Le football a vraiment fait son chemin en Australie après la Seconde Guerre mondiale, avec l’afflux d’immigrants en provenance du Royaume-Uni et d’Europe. Les objets préférés de McFadzean incluent une paire de chaussures de football portées par le joueur italien Rino Mazzocato, venu ici en 1951 et rejoint l’un des plus anciens clubs de football d’Australie, Brunswick Juventus, et un ballon ayant appartenu à la légende hongroise Attila Abonyi, qui a joué avec les Socceroos lors de la Coupe du monde 1974 – qui ont tous signé le ballon exposé.
« Mes parents n’avaient pas un mot d’anglais (quand ils sont arrivés à Melbourne après avoir fui la Hongrie en 1957)… mais comme il y avait un club de football hongrois, ils pouvaient y aller… et se mêler aux Hongrois. C’était un événement social encore plus qu’un club de football », a déclaré Abonyi. Le gardienc’est en 2014.
Également présenté dans La maison, c’est le football est Charlotte Dougherty, une joueuse des Bilbies, l’équipe féminine australienne de football pour aveugles. Elle peut voir à environ quatre mètres devant elle, mais jusqu’à ce qu’elle découvre le cécifoot, elle a gardé cela pour elle.

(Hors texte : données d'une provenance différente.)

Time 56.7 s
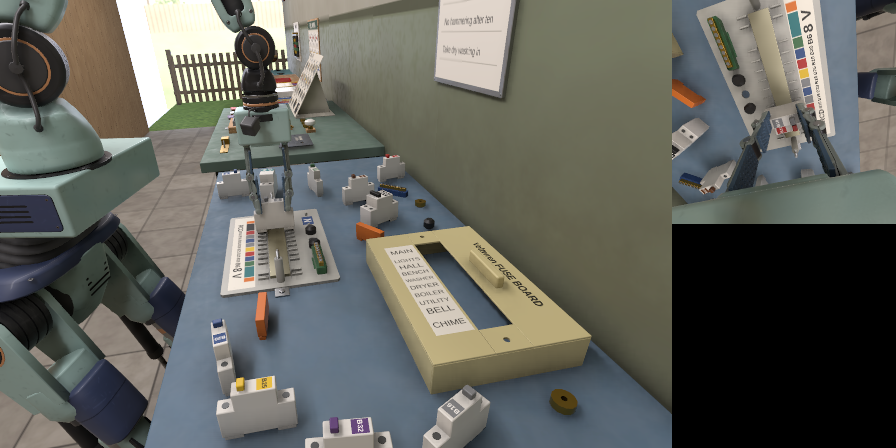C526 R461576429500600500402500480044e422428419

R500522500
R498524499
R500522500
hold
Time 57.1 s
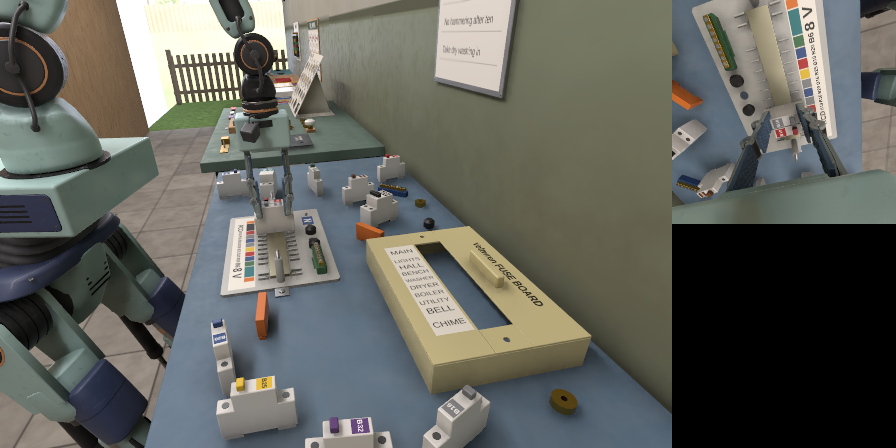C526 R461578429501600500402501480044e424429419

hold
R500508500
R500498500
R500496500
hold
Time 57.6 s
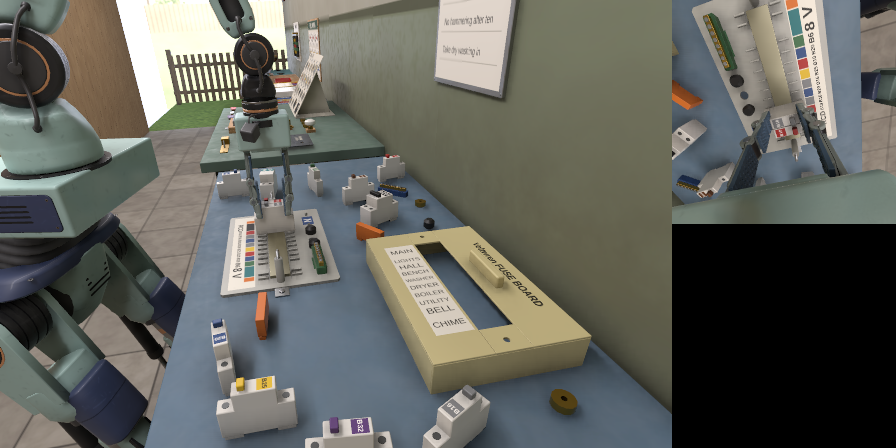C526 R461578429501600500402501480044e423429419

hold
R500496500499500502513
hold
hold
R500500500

Au football pour aveugles, les joueurs, à l’exception des gardiens de but, portent des lunettes spéciales, le terrain de football est plus petit, le ballon tinte et la foule se tait. Les joueurs appellent voy ! – qui signifie « j’y vais » en espagnol – pour signaler qu’ils sont en mouvement et éviter les collisions.
« Je regarde en arrière et je pense qu’à 16 ans, je ne m’attendais pas à ce que le football soit tout ce que je fais – mon travail, mon jeu, ma vie », dit Dougherty. « Je veux que la prochaine petite fille aveugle sache que le football est quelque chose qu’elle peut faire, qu’il y a une communauté prête à l’accueillir. »
La psychologie joue un rôle important dans le jeu, selon Deng, qui attend avec impatience la prochaine fois que les Socceroos – largement considérés comme des outsiders – s’affronteront en Coupe du Monde. « Beaucoup de ces grandes nations sous-estiment les petites équipes. Ce qu’elles ne réalisent pas, c’est que les petites nations font beaucoup de progrès, elles s’améliorent. »
Home is Football : appartenir au football australien est au Musée de l’Immigration jusqu’en janvier 2027.